Pipeline on-track: (1) Final week-20 results from the Phase II FITZROY trial with filgotinib
in Crohn's disease expected in April. (2) Filgotinib Phase III programme in rheumatoid
arthritis (RA) and Crohn's anticipated to commence this year. (3) Headline results from
Phase II SAPHIRA programme with potentiator GLPG1837 in cystic fibrosis (CF) patients with
certain mutations by YE16E. (4) A number of clinical studies for the CF portfolio are expected
in 2016E, including initial Phase I data for corrector GLPG2222. Both correctors required for
a triple combination are still anticipated to be in the clinic by YE.
2015 financials not material: Revenues are just above consensus but shy of our
estimate, with R&D spend also slightly higher than we expected. The €348m YE Net Cash,
yet to include the upfront income from the recent Gilead (GILD, $88, Hold) partnership for
filgotinib, is broadly in-line and should be sufficient to fund development of the pipeline
beyond 2017E, in our view. The wider Net Loss reflects a non-cash financial charge relating
to Galapagos' share price appreciation between signing the Gilead deal and YE, since the
partner agreed to subscribe to $425m new equity at €58/share on deal close in January.
This non-cash charge will be more than reversed in 1Q16E.

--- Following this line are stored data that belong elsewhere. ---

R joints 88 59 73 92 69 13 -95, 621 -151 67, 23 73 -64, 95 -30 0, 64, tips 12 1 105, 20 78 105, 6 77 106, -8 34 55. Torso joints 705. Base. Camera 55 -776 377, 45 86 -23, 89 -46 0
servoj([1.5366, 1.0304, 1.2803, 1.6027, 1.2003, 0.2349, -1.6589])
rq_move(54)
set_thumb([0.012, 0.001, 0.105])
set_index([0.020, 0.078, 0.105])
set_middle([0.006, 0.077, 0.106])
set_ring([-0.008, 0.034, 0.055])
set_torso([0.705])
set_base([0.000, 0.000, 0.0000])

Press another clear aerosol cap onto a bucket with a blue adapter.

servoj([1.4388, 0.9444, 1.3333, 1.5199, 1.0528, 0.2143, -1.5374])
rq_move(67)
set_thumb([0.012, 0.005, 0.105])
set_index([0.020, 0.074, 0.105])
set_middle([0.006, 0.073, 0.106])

n Revenues €60.6m vs. JEFe €64.9m & consensus €58.9m
n R&D spend €130m vs. JEFe €125m
n Net loss €118.4m vs. JEFe €74.9m & consensus €87.0m
n Net cash YE €348m vs. JEFe €360m & consensus €345m
Filgotinib regulatory meetings looming: Discussions in March with FDA and EMA
should finalise the RA Phase III trial design for filgotinib, with FDA allowing use of the highest
dose likely a focus after preclinical testicular toxicity findings. Given filgotinib's impressive
Phase IIb data vs. both other oral JAK inhibitors and marketed biologics, we remain confident
in blockbuster potential, forecasting $3.5bn WW peak sales for a €50/share NPV at 65%
probability of success. We assume the Phase III trials will begin in 2Q16E, with launch by
1H19E. AbbVie (ABBV, $56, Buy) remains the most significant competitive threat, in our view,
with its own once-daily JAK1 inhibitor ABT-494 now in Phase III.

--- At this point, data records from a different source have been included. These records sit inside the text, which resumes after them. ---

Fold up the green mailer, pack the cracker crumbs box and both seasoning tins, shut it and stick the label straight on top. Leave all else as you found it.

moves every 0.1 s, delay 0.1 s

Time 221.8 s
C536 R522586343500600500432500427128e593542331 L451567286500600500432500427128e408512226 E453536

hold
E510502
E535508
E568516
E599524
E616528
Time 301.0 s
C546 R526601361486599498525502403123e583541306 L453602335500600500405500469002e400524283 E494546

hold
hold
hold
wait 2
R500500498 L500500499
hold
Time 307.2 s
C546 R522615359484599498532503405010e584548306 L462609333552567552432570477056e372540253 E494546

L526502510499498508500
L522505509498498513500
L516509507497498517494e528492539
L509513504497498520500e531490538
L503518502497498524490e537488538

Cystic fibrosis the story for 2016: On 16 February, Galapagos announced initiation of
its first study for the exploratory open label Phase IIa SAPHIRA 1 and two trials of potentiator
GLPG1837. The studies will explore safety, PK/PD and activity, including assessment of sweat
chloride and pulmonary function, in treating 12 and six CF patients with G551D and S1251N
class III mutations, respectively; results are expected in 4Q16E. The commercially important
triple combination of a potentiator and two correctors could enter Phase II by 1H17E. Our
sum-of-the-parts includes a conservative c.€4/share NPV for the CF collaboration assuming
a 20% likelihood of $1bn peak sales.